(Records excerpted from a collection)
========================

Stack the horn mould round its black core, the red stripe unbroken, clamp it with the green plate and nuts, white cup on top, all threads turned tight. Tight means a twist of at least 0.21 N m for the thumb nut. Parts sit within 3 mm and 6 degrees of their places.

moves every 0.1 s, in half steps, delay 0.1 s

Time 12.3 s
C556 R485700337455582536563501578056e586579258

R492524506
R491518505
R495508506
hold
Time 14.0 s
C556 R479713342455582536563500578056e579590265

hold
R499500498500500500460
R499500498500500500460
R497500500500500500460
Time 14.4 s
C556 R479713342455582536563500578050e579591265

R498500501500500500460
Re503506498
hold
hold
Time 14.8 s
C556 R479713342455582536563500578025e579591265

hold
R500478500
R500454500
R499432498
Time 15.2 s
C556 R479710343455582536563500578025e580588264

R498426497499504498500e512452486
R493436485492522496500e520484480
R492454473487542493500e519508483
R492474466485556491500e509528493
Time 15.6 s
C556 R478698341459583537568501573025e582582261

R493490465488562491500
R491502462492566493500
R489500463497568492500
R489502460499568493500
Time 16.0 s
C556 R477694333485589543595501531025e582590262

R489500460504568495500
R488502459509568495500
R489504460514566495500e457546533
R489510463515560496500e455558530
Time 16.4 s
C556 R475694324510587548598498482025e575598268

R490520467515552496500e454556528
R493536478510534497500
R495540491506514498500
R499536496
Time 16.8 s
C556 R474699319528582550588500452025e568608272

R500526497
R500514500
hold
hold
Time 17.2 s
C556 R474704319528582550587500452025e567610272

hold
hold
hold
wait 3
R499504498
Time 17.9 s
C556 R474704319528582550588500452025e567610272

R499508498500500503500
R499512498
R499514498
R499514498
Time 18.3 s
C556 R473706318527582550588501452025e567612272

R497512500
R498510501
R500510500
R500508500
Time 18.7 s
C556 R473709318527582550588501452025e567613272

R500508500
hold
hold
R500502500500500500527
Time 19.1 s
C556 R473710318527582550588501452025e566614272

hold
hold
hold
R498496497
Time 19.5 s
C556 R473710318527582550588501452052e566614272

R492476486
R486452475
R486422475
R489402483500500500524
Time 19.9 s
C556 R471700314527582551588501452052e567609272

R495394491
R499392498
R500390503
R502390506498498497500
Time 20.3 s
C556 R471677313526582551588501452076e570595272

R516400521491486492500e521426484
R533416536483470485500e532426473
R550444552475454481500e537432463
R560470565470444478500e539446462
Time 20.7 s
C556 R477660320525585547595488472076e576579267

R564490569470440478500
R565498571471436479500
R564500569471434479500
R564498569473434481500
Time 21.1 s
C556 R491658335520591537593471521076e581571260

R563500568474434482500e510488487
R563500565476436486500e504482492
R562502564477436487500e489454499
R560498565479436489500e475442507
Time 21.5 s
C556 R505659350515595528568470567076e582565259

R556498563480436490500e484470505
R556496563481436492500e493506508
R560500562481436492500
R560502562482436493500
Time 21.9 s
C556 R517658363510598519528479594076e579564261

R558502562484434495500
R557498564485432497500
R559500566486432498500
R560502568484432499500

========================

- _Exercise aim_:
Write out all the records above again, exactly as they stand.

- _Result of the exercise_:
Stack the horn mould round its black core, the red stripe unbroken, clamp it with the green plate and nuts, white cup on top, all threads turned tight. Tight means a twist of at least 0.21 N m for the thumb nut. Parts sit within 3 mm and 6 degrees of their places.

moves every 0.1 s, in half steps, delay 0.1 s

Time 12.3 s
C556 R485700337455582536563501578056e586579258

R492524506
R491518505
R495508506
hold
Time 14.0 s
C556 R479713342455582536563500578056e579590265

hold
R499500498500500500460
R499500498500500500460
R497500500500500500460
Time 14.4 s
C556 R479713342455582536563500578050e579591265

R498500501500500500460
Re503506498
hold
hold
Time 14.8 s
C556 R479713342455582536563500578025e579591265

hold
R500478500
R500454500
R499432498
Time 15.2 s
C556 R479710343455582536563500578025e580588264

R498426497499504498500e512452486
R493436485492522496500e520484480
R492454473487542493500e519508483
R492474466485556491500e509528493
Time 15.6 s
C556 R478698341459583537568501573025e582582261

R493490465488562491500
R491502462492566493500
R489500463497568492500
R489502460499568493500
Time 16.0 s
C556 R477694333485589543595501531025e582590262

R489500460504568495500
R488502459509568495500
R489504460514566495500e457546533
R489510463515560496500e455558530
Time 16.4 s
C556 R475694324510587548598498482025e575598268

R490520467515552496500e454556528
R493536478510534497500
R495540491506514498500
R499536496
Time 16.8 s
C556 R474699319528582550588500452025e568608272

R500526497
R500514500
hold
hold
Time 17.2 s
C556 R474704319528582550587500452025e567610272

hold
hold
hold
wait 3
R499504498
Time 17.9 s
C556 R474704319528582550588500452025e567610272

R499508498500500503500
R499512498
R499514498
R499514498
Time 18.3 s
C556 R473706318527582550588501452025e567612272

R497512500
R498510501
R500510500
R500508500
Time 18.7 s
C556 R473709318527582550588501452025e567613272

R500508500
hold
hold
R500502500500500500527
Time 19.1 s
C556 R473710318527582550588501452025e566614272

hold
hold
hold
R498496497
Time 19.5 s
C556 R473710318527582550588501452052e566614272

R492476486
R486452475
R486422475
R489402483500500500524
Time 19.9 s
C556 R471700314527582551588501452052e567609272

R495394491
R499392498
R500390503
R502390506498498497500
Time 20.3 s
C556 R471677313526582551588501452076e570595272

R516400521491486492500e521426484
R533416536483470485500e532426473
R550444552475454481500e537432463
R560470565470444478500e539446462
Time 20.7 s
C556 R477660320525585547595488472076e576579267

R564490569470440478500
R565498571471436479500
R564500569471434479500
R564498569473434481500
Time 21.1 s
C556 R491658335520591537593471521076e581571260

R563500568474434482500e510488487
R563500565476436486500e504482492
R562502564477436487500e489454499
R560498565479436489500e475442507
Time 21.5 s
C556 R505659350515595528568470567076e582565259

R556498563480436490500e484470505
R556496563481436492500e493506508
R560500562481436492500
R560502562482436493500
Time 21.9 s
C556 R517658363510598519528479594076e579564261

R558502562484434495500
R557498564485432497500
R559500566486432498500
R560502568484432499500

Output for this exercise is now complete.